I ask because many, many students feel they were pushed into remedial courses as a revenue generator. They could all be wrong and obviously it’s anecdotal, but since so much of K-12 ed reform relies upon the huge remedial rates we’re always hearing about and we’re all such data lovers, has anyone ever examined that and checked for some other reason remedial rates exploded besides the “public schools suck!” explanation we all accepted without question? There could even be a combination of factors, although I know the “public schools suck!” explanation serves a particular political agenda.
Just asking.
My institution would like nothing more than to close down the remedial mathematics program. Even if tuition managed to cover the costs, students who take remedial math are much less likely to be successful at the university.
Chiara, See Jersey Jazzman “Are college remediation rates Solely K-12 schools’ responsibility?” Feb 19, 2015 blog post. What stands out to me is his stat from American Assn Community Colleges that 63% of comm coll students …are age 22 or older–so they haven’t had a HS math course for a few years. He links to some Carol Burris items & a commenter cites a Columbia prof who researches remediation.

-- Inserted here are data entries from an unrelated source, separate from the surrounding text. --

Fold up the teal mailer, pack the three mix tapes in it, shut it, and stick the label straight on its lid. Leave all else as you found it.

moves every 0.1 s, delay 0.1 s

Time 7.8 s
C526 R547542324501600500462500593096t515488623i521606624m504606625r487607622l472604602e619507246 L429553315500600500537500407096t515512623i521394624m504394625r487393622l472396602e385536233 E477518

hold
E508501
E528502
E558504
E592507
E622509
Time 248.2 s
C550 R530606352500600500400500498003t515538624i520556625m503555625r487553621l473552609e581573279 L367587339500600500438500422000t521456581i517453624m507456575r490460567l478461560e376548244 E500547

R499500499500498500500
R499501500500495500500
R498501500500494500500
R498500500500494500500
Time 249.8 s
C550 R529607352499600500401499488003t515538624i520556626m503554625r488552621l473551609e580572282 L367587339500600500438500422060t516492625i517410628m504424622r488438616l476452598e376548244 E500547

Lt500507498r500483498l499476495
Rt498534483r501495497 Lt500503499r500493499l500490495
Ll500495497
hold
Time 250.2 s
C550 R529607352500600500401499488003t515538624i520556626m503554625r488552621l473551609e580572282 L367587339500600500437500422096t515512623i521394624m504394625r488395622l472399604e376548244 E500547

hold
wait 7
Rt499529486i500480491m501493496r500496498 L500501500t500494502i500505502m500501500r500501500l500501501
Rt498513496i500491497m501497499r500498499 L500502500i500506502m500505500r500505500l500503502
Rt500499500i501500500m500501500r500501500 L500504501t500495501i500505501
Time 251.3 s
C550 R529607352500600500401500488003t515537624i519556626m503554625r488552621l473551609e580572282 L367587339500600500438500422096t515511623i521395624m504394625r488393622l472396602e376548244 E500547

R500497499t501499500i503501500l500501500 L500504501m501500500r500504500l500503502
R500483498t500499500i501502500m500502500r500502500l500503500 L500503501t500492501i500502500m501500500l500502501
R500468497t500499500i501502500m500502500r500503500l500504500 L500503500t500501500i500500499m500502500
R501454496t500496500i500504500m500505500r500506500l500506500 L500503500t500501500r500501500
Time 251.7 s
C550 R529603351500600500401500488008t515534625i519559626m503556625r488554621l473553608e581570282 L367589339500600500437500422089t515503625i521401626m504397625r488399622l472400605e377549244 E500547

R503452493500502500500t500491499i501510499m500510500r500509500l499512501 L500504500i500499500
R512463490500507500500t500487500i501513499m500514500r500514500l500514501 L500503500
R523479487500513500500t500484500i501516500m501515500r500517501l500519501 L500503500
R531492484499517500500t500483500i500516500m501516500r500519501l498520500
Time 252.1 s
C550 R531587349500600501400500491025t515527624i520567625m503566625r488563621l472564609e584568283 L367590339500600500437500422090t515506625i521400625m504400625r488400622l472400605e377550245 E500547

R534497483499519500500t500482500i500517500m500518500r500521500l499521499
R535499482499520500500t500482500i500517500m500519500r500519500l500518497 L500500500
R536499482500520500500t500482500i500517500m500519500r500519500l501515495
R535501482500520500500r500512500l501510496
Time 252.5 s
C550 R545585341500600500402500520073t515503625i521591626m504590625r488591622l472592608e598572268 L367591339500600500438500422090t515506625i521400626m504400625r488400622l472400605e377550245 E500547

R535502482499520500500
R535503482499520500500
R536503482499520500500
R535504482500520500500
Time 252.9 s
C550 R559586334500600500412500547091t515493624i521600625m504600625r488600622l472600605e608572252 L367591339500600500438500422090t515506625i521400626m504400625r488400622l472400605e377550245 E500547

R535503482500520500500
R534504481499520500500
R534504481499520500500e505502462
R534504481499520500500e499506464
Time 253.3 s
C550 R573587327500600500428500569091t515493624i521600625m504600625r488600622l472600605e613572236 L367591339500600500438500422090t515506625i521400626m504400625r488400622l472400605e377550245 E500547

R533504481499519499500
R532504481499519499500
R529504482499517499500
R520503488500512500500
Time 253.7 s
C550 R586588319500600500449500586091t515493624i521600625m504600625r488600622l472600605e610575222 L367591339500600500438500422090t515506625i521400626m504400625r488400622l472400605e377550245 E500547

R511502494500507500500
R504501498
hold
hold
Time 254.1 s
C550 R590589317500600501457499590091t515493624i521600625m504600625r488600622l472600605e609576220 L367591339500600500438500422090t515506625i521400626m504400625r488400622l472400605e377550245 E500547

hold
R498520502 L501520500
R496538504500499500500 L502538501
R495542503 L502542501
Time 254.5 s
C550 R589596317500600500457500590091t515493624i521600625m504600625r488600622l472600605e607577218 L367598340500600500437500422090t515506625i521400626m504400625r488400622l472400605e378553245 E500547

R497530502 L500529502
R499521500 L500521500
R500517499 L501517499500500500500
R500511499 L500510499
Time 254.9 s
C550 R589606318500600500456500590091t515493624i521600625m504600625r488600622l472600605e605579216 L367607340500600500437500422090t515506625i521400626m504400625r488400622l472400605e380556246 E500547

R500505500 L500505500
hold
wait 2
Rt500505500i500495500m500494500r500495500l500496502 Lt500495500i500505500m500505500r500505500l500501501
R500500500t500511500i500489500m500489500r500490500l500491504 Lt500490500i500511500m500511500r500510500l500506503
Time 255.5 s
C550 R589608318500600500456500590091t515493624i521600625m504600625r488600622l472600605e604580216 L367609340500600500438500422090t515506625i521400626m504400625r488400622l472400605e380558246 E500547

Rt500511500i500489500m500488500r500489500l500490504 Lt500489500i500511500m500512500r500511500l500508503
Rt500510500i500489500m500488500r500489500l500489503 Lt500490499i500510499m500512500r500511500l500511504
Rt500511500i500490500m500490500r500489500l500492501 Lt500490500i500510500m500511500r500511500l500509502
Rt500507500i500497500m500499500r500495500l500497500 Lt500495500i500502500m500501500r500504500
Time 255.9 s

What about offering remedial courses only at affordable community colleges and having them partner with a university? I went back to school in my late 20s. I really struggled in statistics and could have easily been advised to take remedial math if my advisors had been trying to steer me in that direction, ten years after my last high school math class.
There are older students who need access to these courses.
This certainly is not a solution to student loan debt, just an alternate loan type.
Sounds like more accountability to me for no gain!
And the most bothersome part of this is the idea that there would be “a downward shift of some students from weak backgrounds, disproportionately minotities, to lower-ranked colleges”. And what does that mean ? That upon graduation that those from a “lower-ranked” school would have less chance of higher paying jobs? Or that they would have a more difficult time pursuing a advanced degree? Does this sound discriminatory?!!!!
I think that just about everyone who writes on this issue ignores the history of public higher education in the US, especially in California. UC Berkeley used to be free. It did not charge tuition. California community colleges only started charging fees around 1984. They were able to do this because the state of California subsidized the students.
After Prop. 13 passed and other tax revolt measures were passed, the state of California began to cut its subsidies. That state also began to put many more people in prison. Prison costs started to eat into the higher ed budget.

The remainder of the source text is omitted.